Jane is here and sends her love. She is going to France at Easter with some people I have never heard of. Louise has a ghastly cough and Solly has picked up an infection and is thoroughly unwell. A girl was stabbed in Yateley outside Janice's home. The Camberley Art Centre in Camberley High Street has been burnt down; arson is suspected. I saw one of your nicer friends, Higgins, at Kempton. Mr Parkinson is showing signs of marrying again. I hope it will be third time lucky.

Yours ever,

D

P.S. Never forget that your mother and I love you very much and perhaps that is why we worry so much and I feel compelled to write long and probably pompous letters of admonition and reproof. We both long to see you happy and settled, and whatever mistakes we make over you, they are made with the best possible intentions.

Clearly my time at Eton has been a disaster all round. Despite my poor parents' supremely good intentions I am not the ideal candidate for England's premier public school
.

Budds Farm

22 March

Dear Charles,

I enclose £12 for leaving presents. Please deduct 10/ and have your hair cut. As by the end of the week you will no longer be a school boy, there is no necessity for you to look the part any longer.

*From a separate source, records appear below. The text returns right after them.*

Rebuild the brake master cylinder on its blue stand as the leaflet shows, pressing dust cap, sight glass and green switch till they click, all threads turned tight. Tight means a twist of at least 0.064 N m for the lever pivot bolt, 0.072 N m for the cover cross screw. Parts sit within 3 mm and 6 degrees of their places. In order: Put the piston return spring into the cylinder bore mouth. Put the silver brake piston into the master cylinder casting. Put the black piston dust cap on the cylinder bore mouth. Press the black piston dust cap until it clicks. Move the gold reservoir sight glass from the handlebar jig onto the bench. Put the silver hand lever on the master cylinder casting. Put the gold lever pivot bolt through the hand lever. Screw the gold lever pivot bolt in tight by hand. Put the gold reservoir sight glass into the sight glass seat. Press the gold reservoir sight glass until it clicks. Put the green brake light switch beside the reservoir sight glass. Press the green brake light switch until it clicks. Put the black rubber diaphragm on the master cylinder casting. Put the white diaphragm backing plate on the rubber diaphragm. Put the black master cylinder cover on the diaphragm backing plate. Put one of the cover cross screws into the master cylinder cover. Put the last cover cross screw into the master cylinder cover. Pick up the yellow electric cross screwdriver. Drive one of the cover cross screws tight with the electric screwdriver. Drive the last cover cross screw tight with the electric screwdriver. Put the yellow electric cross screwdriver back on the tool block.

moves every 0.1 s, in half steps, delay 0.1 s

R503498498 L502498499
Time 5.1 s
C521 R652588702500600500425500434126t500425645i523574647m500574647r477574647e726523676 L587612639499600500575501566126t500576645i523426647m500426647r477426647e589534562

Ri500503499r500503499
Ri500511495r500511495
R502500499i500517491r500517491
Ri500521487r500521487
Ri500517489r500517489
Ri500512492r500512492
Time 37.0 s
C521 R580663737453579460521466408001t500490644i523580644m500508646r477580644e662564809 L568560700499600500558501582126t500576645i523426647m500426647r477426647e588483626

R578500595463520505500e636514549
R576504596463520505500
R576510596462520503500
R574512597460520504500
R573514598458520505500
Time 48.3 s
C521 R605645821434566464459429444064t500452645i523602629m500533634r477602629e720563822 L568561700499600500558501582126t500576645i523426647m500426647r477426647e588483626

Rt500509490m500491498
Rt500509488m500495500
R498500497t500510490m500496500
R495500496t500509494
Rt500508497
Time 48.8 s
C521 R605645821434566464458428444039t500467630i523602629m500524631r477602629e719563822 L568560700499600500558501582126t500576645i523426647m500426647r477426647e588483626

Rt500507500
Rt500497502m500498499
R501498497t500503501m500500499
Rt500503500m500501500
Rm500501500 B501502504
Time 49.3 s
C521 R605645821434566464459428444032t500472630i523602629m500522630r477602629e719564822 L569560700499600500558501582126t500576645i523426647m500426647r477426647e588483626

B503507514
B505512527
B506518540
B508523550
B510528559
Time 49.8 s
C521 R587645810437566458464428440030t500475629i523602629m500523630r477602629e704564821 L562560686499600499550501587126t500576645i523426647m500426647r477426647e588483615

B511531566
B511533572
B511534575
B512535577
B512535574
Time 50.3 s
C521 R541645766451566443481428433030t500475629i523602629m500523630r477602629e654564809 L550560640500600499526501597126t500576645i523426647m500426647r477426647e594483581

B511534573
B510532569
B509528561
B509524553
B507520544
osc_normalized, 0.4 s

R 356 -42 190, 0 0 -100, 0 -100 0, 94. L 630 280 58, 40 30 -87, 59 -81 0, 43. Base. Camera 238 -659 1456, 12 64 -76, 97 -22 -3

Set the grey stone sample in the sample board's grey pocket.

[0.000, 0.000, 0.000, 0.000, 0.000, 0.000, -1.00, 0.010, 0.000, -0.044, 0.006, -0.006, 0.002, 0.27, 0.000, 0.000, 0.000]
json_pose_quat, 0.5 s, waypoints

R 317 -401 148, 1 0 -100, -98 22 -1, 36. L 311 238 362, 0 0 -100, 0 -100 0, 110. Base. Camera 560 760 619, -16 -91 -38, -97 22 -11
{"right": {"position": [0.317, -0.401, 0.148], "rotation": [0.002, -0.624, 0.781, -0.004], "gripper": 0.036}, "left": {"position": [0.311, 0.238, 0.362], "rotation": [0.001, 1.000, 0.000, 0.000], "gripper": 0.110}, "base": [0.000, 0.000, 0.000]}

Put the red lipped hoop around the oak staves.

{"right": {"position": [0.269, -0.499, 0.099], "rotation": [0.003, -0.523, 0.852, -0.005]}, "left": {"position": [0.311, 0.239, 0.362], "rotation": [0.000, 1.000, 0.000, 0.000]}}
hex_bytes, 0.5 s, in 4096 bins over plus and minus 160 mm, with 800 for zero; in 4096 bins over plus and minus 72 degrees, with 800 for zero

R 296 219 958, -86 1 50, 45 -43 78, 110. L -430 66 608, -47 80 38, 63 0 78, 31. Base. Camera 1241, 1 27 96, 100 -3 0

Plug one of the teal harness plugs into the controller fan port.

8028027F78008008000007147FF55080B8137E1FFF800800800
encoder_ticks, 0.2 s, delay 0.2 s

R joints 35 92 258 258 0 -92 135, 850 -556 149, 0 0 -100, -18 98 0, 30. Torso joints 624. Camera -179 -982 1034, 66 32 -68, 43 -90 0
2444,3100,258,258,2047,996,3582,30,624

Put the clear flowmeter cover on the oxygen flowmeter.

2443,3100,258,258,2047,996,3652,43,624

Naturally I am distressed at you leaving Eton so suddenly and with so little accomplished, but you have evidently been determined to leave and of course you have got your way. What next? I simply don't know. Most unfortunately – and perhaps this is my fault – you cannot communicate your thoughts, fears and hopes to me, and in all but the most trivial matters we are strangers. Because of this I cannot help you as I should like. Something seems to have gone very wrong somewhere, but I am almost entirely in the dark. I think, and those who know you best at Eton agree, that you have been unfortunate in the past year in your choice of friends. Naturally I am worried about you, desperately worried, possibly because I know so little of the true situation. Perhaps we can sort something out when you come home but you will need to be franker and more communicative than in the past. Possibly I am less unsympathetic than I appear on the surface; my own adolescence was beset with problems and I made many mistakes. I cannot direct your life; at the most I can guide, advise and perhaps help in a few small ways but to carry out those functions I must have a little help from you.